Em 2021 seremos 177 milhões de pessoas que deverão ser assinantes de internet móvel no país e 77% da utilização de dados deverá ser direcionada para assistir vídeos online.

Segundo a pesquisa da PwC, o segmento de conteúdos audiovisuais na internet se destaca entre os maiores nas projeções para 2021, com crescimento anual de 8,8%,

Afinal, os verbos mais característicos do ser humano moderno são: consumir e assistir.

Com o 5G para baixar um filme de longa-metragem serão necessários apenas 3,7 segundos. Com a oferta maciça de conteúdo, haverá uma rápida saturação, se ele não for muito diversificado. Esta é a chave. E assim creio que a oferta poderá ser muita, mas a originalidade é que será valorizada. O diferente, o exótico, o outro, o diferente de mim.

Se hoje já não temos fronteiras para que os produtos audiovisuais circulem, apenas as tecnológicas, amanhã elas já não existirão.

Como qualquer jogo de tabuleiro trata-se de conquistar espaço num mercado altamente concentrado e que o Brasil tem plena capacidade para tal. Em qualquer área da criação ou da tecnologia. Temos ilhas de excelência nas artes e na tecnologia.

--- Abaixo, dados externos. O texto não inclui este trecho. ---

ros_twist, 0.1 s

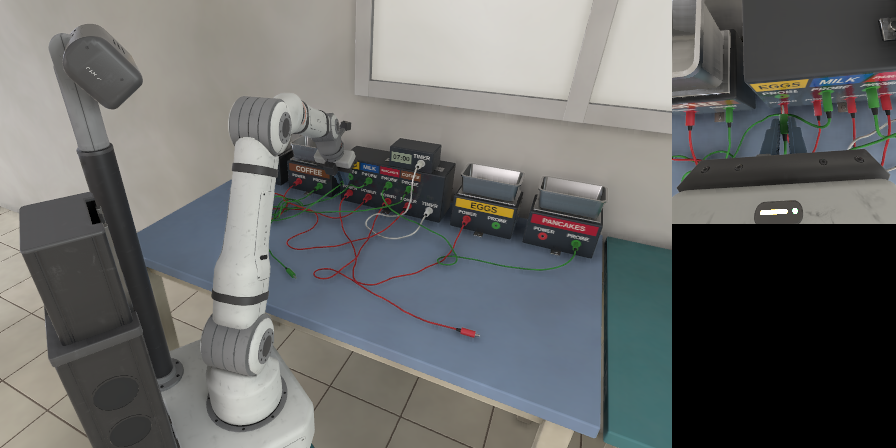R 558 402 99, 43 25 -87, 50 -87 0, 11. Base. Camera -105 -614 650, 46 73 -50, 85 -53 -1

Com escolas se proliferando. E aí vêm todas as possibilidades e oportunidades para os jovens, inquietos e criativos por natureza. Se lhes dermos chão….

Falamos de jovens, mas porque também não-jovens que buscam a inclusão?

Uma das questões então que podemos nos colocar é: Como ocupar este mercado? Como enfrentar a indústria norte americana, hegemônica no mundo quase inteiro. Como preservar o espaço do Brasil neste mercado digital. Como estar dentro do ranking daqueles países que ocupam majoritariamente esse mercado?

Por meio da educação, da leitura, do estímulo à criatividade!

Mas também da regulação, da eliminação das assimetrias. E esta é a verdadeira importância da Agência Nacional de Cinema. Criar condições para que num novo mercado regulado surjam novos empreendedores se arriscando, sim, pois "cada filme é um protótipo", mas se arriscando num mercado regulado. Regulado de forma que haja verdadeira possibilidade de entrada dos nossos produtos no nosso próprio mercado, sem perda da propriedade, que será a moeda de troca do futuro.

Com cada vez mais tecnologia, mais tempo livre. O desafio será o que fazer com ele. E acredito que somente a criação será capaz de ocupar este novo ser humano do século XXI.

Simples, se olharmos as tendências para 2030:

As pessoas viverão mais e o mundo terá 8 bilhões de habitantes. Um bilhão de cérebros a mais para criar soluções. Os nativos digitais surgem, sem fronteiras, que querem gozar sem necessariamente ter e que não se atrelam ao trabalho formal. Nanotecnologia e robótica levarão a uma perda consistente de postos de trabalho, que não serão repostos. Nos países desenvolvidos, 25% dos empregados serão operacionais; 25% administrativos (tarefas executivas-intelectuais); e 50% realizarão atividades criativas. A invasão das tecnologias não vai suplantar a criatividade humana. A produção do saber será feita por muitos e transmitida para muitos. E isto não é otimismo utópico; é projeção de mercado.